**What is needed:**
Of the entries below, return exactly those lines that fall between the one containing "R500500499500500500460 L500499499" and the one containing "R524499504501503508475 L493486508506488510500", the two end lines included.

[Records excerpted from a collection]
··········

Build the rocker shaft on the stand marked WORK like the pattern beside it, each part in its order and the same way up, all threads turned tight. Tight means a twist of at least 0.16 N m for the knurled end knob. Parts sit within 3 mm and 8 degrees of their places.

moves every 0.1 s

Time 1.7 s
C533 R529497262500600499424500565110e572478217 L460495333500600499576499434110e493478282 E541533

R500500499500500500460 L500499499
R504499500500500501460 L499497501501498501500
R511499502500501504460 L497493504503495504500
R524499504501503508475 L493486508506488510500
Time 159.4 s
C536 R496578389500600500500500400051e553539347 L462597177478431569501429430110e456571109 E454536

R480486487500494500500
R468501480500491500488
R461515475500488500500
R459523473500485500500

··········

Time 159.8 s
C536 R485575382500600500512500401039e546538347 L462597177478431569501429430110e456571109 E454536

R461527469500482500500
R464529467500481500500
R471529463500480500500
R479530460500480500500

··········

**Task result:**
R500500499500500500460 L500499499
R504499500500500501460 L499497501501498501500
R511499502500501504460 L497493504503495504500
R524499504501503508475 L493486508506488510500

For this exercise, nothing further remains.